It holds two patents on the development of a TiAl alloy by the powder metallurgy method known as Flash Sintering, which is currently the most efficient for temperatures above 800°C. In addition, in situ TEM, one of the strong points of the PPM group, allows it to analyze in a unique way the deformation mechanisms at the scale of dislocations which are at work in the various crystallographic phases involved as well as at the numerous and varied interfaces.

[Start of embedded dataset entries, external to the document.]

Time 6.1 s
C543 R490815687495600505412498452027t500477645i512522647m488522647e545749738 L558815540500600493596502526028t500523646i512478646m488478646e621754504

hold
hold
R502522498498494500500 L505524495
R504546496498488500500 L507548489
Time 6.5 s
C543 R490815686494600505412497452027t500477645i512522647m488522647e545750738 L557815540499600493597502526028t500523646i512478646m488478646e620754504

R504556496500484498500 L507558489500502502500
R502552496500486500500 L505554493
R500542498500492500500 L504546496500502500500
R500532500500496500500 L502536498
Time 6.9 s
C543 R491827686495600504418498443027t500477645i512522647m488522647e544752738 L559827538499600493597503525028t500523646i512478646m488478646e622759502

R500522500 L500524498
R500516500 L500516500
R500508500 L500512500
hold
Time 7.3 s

Alain Couret, Muriel Hantcherli, Guy Molénat, Jean-Philippe Monchoux
The metallization of power modules used in power electronics (automotive, train, home automation, …) is one of the weakest links of these components. Therefore, it limits their reliability and lifetime. We study how the thermomechanical stresses that these devices undergo lead to their failure by mechanisms specific to the metal (Al/Cu) or to the wire bonds. Thanks to collaborations with NXP or Mitsubishi Electric, we have developed specific procedures using TEM, FIB, and nanoindentation techniques to follow the changes in the microstructures of the metal, the wire and their interface in order to decipher the critical mechanisms that lead to their degradation.
M. Legros, L. Karanja
As nuclear energy is one of the ways to reduce our carbon footprint, we are studying, in close collaboration with the CEA (Saclay, Cadarache), the behavior of materials used to produce energy (UO2) or structural materials (Zr, steels, …). Their mechanical behavior under these extreme conditions (irradiation, temperature, corrosion and stress) is once again the focus of concern because they have a direct impact on their life span and that of the power plants in which they are used. In particular, we study how irradiation defects (loops, clusters) interact with dislocations or grain boundaries.

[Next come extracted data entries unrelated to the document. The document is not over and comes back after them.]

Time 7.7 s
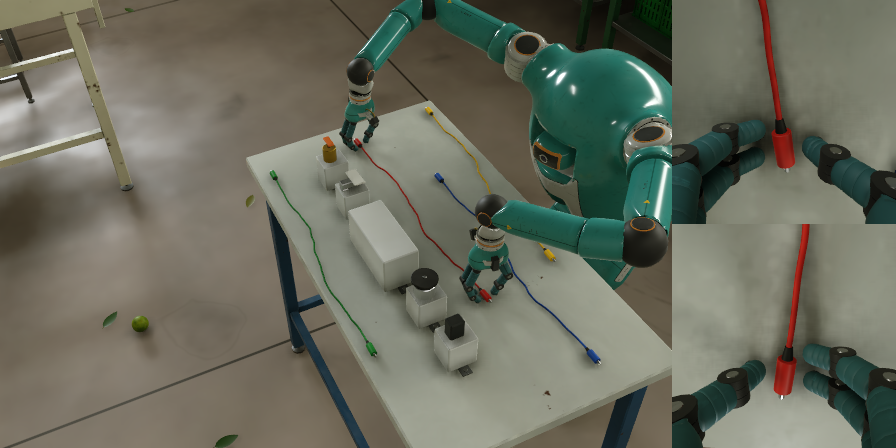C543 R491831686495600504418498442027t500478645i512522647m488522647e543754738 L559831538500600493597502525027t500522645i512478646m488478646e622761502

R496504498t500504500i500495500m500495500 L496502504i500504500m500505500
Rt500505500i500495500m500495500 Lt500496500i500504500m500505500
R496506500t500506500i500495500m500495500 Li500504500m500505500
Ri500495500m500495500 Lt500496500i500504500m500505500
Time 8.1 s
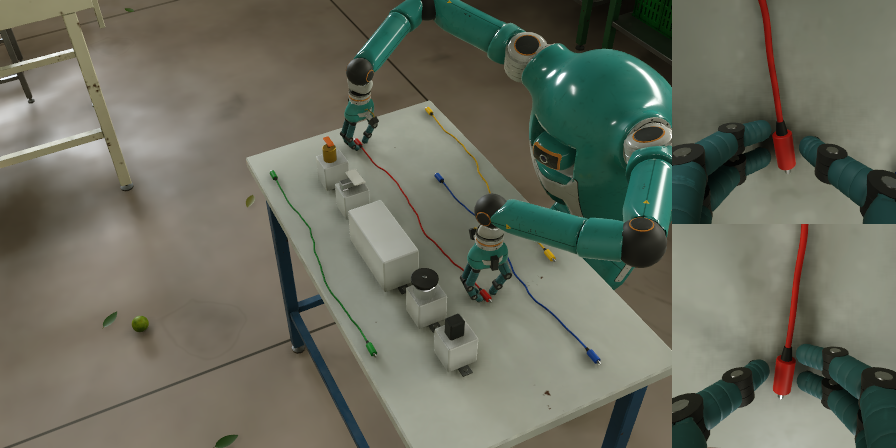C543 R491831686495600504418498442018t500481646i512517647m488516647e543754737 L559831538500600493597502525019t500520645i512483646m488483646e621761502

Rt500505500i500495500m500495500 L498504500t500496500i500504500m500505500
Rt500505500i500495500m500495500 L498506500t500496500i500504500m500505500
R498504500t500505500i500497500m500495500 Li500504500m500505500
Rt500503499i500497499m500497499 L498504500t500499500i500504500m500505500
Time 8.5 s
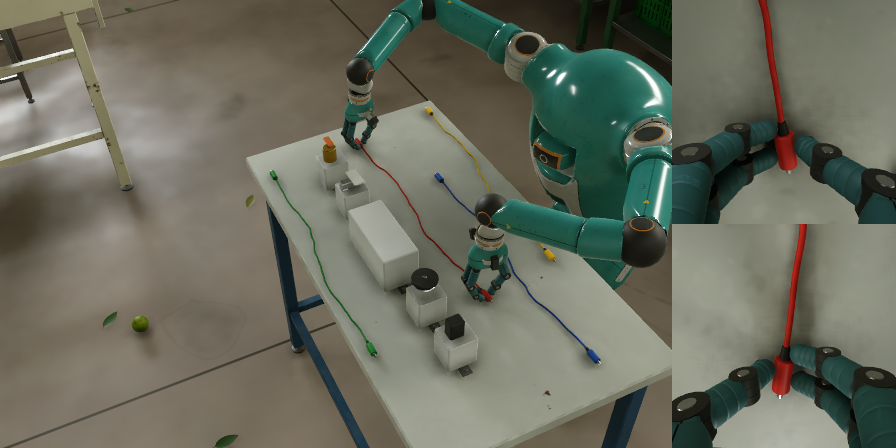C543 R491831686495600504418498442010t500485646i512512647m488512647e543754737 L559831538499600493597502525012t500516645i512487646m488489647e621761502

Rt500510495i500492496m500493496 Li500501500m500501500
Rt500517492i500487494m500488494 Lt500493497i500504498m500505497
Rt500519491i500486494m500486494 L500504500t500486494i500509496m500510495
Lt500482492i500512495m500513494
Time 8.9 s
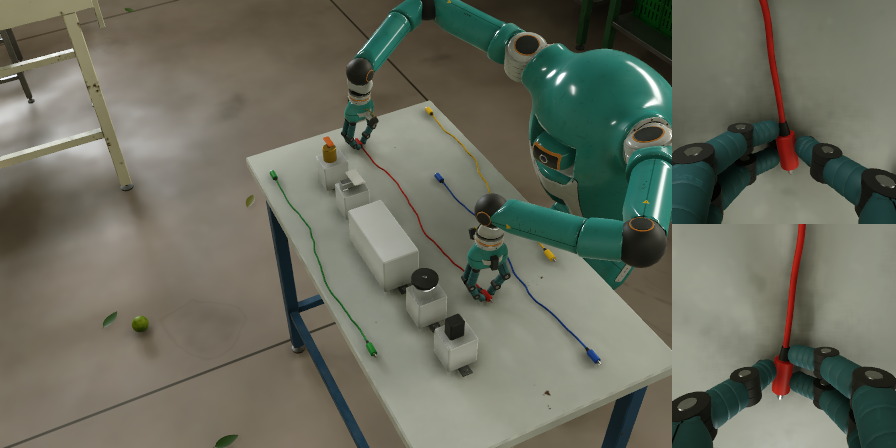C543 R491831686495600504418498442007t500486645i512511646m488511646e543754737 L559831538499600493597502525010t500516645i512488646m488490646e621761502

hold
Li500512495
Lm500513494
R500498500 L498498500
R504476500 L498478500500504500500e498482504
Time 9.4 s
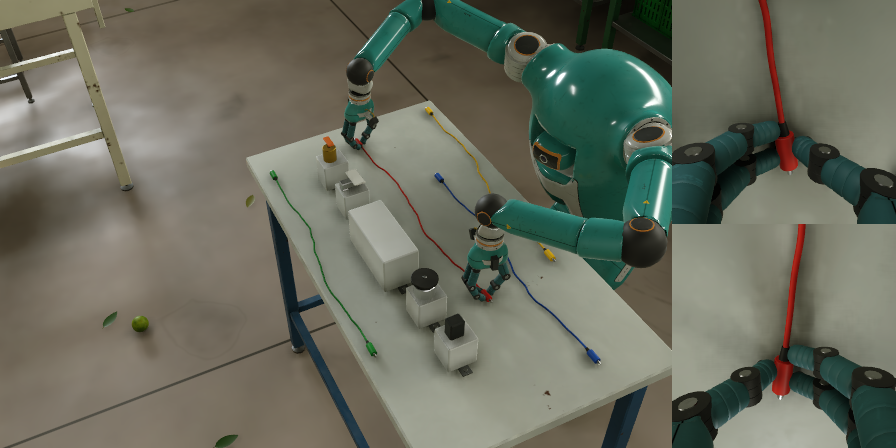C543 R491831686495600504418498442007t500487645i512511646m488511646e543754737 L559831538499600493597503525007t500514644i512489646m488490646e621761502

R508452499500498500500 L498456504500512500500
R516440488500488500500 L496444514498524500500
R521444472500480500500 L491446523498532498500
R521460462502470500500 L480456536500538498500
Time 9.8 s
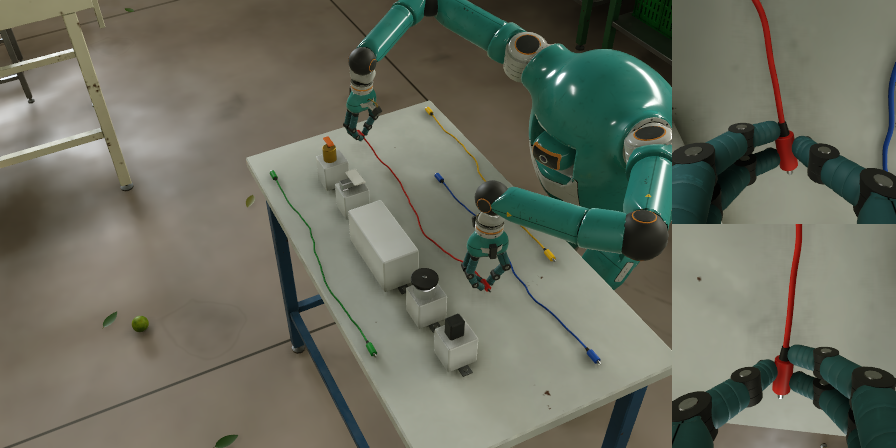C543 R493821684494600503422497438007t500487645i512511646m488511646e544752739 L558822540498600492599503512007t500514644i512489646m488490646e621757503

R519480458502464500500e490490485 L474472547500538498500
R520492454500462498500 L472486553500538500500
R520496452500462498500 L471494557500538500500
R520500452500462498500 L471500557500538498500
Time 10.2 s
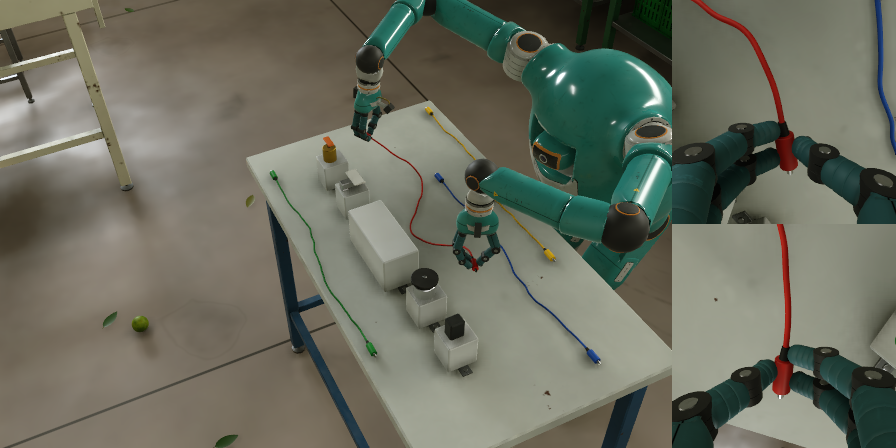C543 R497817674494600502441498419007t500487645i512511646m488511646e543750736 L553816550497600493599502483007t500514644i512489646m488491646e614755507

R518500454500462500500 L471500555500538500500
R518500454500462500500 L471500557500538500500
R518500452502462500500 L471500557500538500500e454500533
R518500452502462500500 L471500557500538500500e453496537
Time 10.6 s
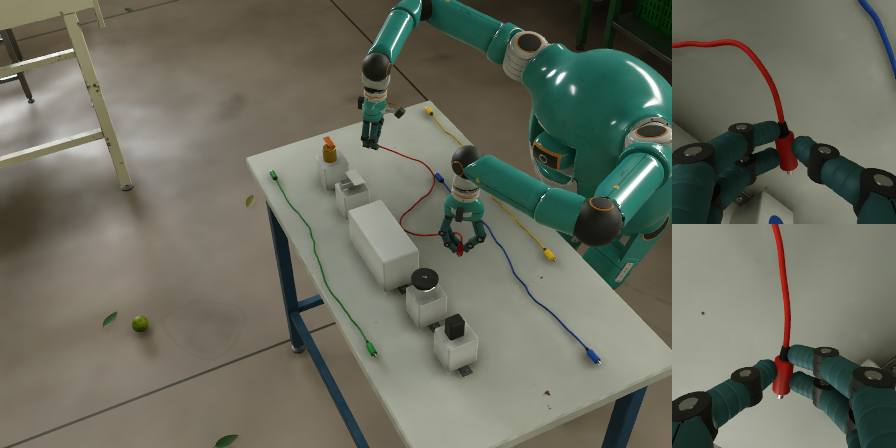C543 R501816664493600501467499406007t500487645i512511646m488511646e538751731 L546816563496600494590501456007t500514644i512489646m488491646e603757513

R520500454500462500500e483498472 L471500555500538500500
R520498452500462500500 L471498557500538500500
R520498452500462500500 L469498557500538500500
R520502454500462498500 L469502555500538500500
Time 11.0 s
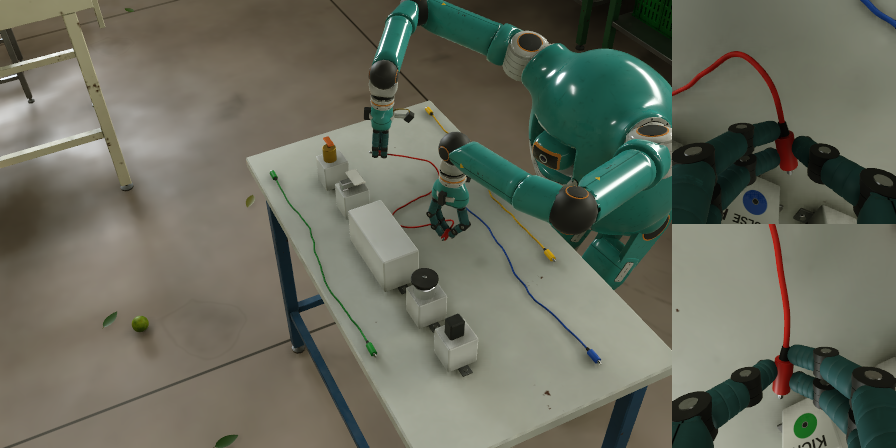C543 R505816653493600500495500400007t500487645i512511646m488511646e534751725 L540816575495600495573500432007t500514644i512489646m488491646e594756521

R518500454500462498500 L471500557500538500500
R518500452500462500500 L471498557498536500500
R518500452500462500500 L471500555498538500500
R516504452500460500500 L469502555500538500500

In the case of solar energy (CEA INES collaboration, IM2NP Marseille), the objective is to understand the solidification processes of silicon, the first light/electricity transformer. In this case, the formation of certain dislocation structures such as sub-grain joints or Lomer locks are detrimental to energy conversion and must be avoided. However, how they form during solidification is not yet fully understood. In particular, the role of residual stresses and the process of low-angle grain boundary multiplication are critical.
In the case of structural materials, we are interested in plasticity mechanisms influenced by high temperature irradiation (under operating or storage conditions). Questions about the elementary mechanisms involving dislocation loops formed by the accumulation of point defects during irradiation and mechanical stress still remain poorly understood. We are currently working in collaboration with CEA Saclay (SRMA and SRMP) on studies coupling numerical simulations (Dislocation Dynamics, Molecular Dynamics, and Monte-Carlo kinetics on Objects) and in-situ TEM (under stress and/or temperature) in order to to better understand the mechanisms of irradiation creep (in Al as a model system), restoration of loop microstructure and dislocation/loop interaction in zirconium.
D. Caillard, M. Legros, F. Mompiou
In situ deformation in a TEM
In situ deformation or heating experiments in a TEM are mainly performed on the JEOL 2010 HC (200kV, Lab6) of the laboratory, while some more specific experiments (indentation, coupling with ASTAR) are performed on the I2TEM (300kV, Cold FEG) or the CM20F (200kV, S-FEG)
3 types of sample holders are available:
– Tensile specimen holders (without load cell):
– MEMS sample holders: on the JEOL (Hummingbirds, 7 contacts)
– Nanoindentation:
Micromechanical tests
These tests have the particularity to be performed in a SEM or a TEM.
-TEM: The deformation tests in in-situ TEM are one of the historical specialties of CEMES and of the PPM group in particular. They consist in deforming a thin foil inside a TEM and observing the mechanisms involved. By combining in-house and commercial holders, we can perform in situ tractions from 100 to 1700K on rectangular micro-tubes (1x3mm) thinned in their center, often by electrolytic polishing. A nano-indentation holder is also available on the I2TEM which allows to perform compression and traction on nano-objects using mechanical micro-devices. This holder is for the moment the only one that allows to measure the force applied during the test.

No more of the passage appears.